Delay In Responding To Priority Calls Due To Police Cuts

NEW figures suggesting that police forces in England are taking on average five and a half hours to respond to priority calls show that policing has been “decimated” by cuts, South Yorkshire Police Federation has said.

Most police forces aim to respond to priority calls – incidents where there is a degree of urgency but no immediate risk to life – in one hour, but a Freedom of Information (FOI) request from the Liberal Democrats showed that the average over the 19 forces that responded was five and a half hours.

South Yorkshire Police Federation Chair Steve Kent said: “The media and the Government need to ask themselves why this is happening, and it’s because our infrastructure, as well as our numbers, has been decimated to such an extent that we’re only just starting to properly repair it.

“These figures concern me, but it is the nature of where we are.

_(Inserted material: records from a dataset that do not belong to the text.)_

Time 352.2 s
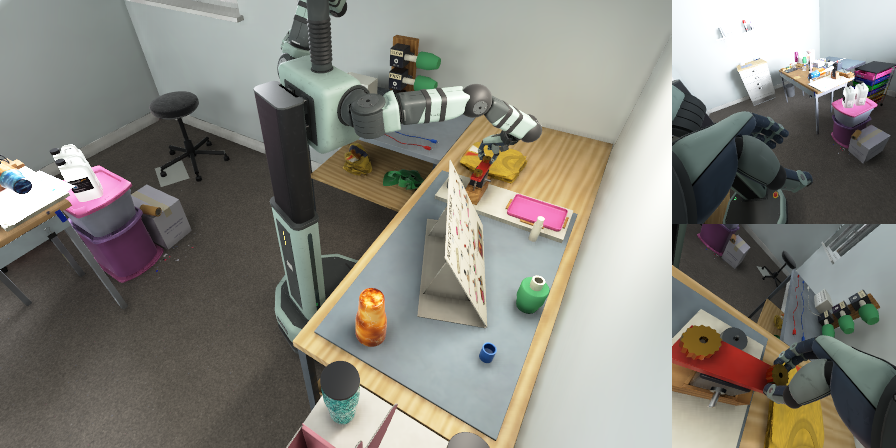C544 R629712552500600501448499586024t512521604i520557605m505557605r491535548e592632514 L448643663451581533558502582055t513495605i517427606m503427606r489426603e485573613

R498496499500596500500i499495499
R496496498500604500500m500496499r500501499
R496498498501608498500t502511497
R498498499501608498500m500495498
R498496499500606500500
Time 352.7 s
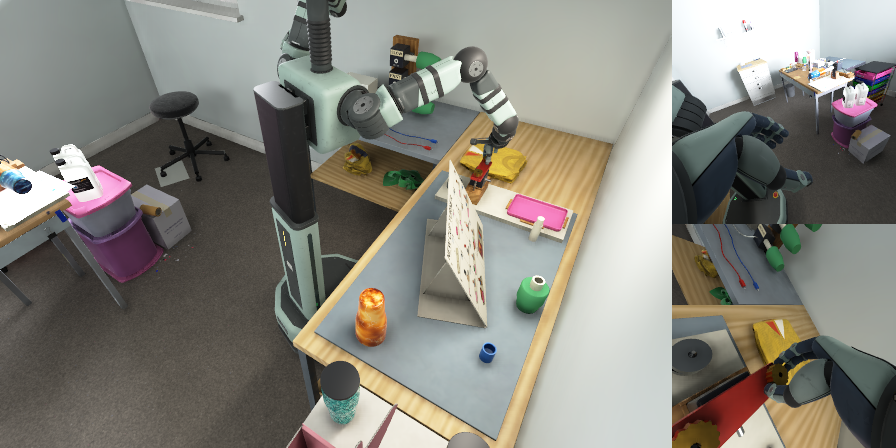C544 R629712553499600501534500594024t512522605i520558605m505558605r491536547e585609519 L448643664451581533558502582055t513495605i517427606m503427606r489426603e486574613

We don’t have the resources. We are still the service of last resort.”

Steve gave the caveat that within South Yorkshire Police, “immediate incidents get answered very quickly”. He added: “To some extent, when there are non-urgent incidents, if it takes officers a bit longer to get there, but when they get there they’ve got the time to do the job properly, then that’s not necessarily a bad thing.”

But police forces needed to continue to push back against attending a huge amount of mental health call-outs that other organisations were better trained to deal with, said Steve.

He said: “Our force is applying the ‘Right Care, Right Person’ model, which will push back some of the demand to the people who are most appropriate to deal with it.

“It’s frustrating. We see demand put on us by other organisations all the time, and I want to make it absolutely clear, I’ve got sympathy for those organisations, such as social services and the NHS. But we are not here to deal with things that they should be dealing with.

“No other organisation has endured the cuts that policing has, and yet there is still an expectation sometimes that the police should be here as a backstop when other services don’t have the resources to deal with things. That’s simply unfair.

“We’re dealing with crime, we’re dealing with complex welfare, we’re still dealing with large amounts of mental health issues, we’re dealing with all sorts of incidents that, quite frankly, the public and our officers wouldn’t expect us to be dealing with, in an ideal world.

“So there needs to be a seismic shift of what our police officers are actually out there dealing with every day, of which Right Care, Right Person is a great start.”